To extend the lives of U.S. nuclear power plants and speed up development of new nuclear power technologies, TVA’s French fuel supplier Framatome commissioned ORNL to develop the brackets as a foray into the use of AM for nuclear reactor parts. Because the channel fasteners have a straightforward, but non-symmetric design, they were deemed to be a good entry point for 3D printing in such an application. The parts were then designed by ORNL in collaboration with TVA, Framatome, and the Department of Energy Office of Nuclear Energy–funded Transformational Challenge Reactor (TCR) program.

ORNL used novel additive manufacturing techniques to 3D print channel fasteners for Framatome’s boiling water reactor fuel assembly. Four components, like the one shown here, were installed at the TVA Browns Ferry nuclear plant. Credit: Framatome

“Deploying 3D-printed components in a reactor application is a great milestone,” said ORNL’s Ben Betzler, TCR program director. “It shows that it is possible to deliver qualified components in a highly regulated environment. This program bridges basic and applied science and technology to deliver tangible solutions that show how advanced manufacturing can transform reactor technology and components.”

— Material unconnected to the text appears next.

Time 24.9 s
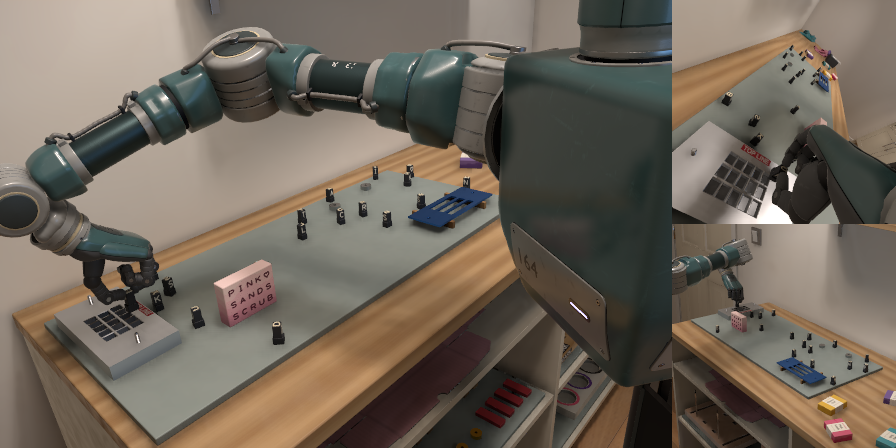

The parts were 3D printing using laser powder bed fusion on a GE Additive/Concept Laser M2 Cusing system using 316 stainless steel. They were designed and produced to comply with safety regulations. 3D data was captured during the printing process at every layer to certify the components.

“Collaborating with TVA and ORNL allows us to deploy innovative technologies and explore emerging 3D printing markets that will benefit the nuclear energy industry,” said John Strumpell, manager of North America Fuel R&D at Framatome. “This project provides the foundation for designing and manufacturing a variety of 3D-printed parts that will contribute to creating a clean energy future.”

After a planned outage, in which a number of parts were replaced for the site, the 3D printed fasteners were installed and operations at Browns Ferry resumed on April 22, 2021. The 3D printed parts are now under routine operating conditions and will remain in the reactor for the next six years, undergoing continual inspections throughout that period.

Though this may be the first set of 3D printed parts inside of a reactor, others have been looking into the technology for other nuclear reactor components. Idaho National Laboratory uses the technology to fabricate parts for its research endeavors. The University of Pittsburgh was awarded $1 million to study the 3D printing of components for nuclear reactors. In 2017, Siemens had already installed a 3D printed part in a nuclear reactor, which pushed Westinghouse to pursue a similar initiative. In Russia, RusAT, a subsidiary of the Russian State Atomic Energy Corporation Rosatom, is exploring the use of 3D printing for nuclear power parts.

Framatome initiated its research in the use of AM for nuclear fuel applications in 2015, focusing on stainless steel and nickel alloys. Now that it has produced a comparatively simple, yet critical component, it will begin looking at more complex geometries.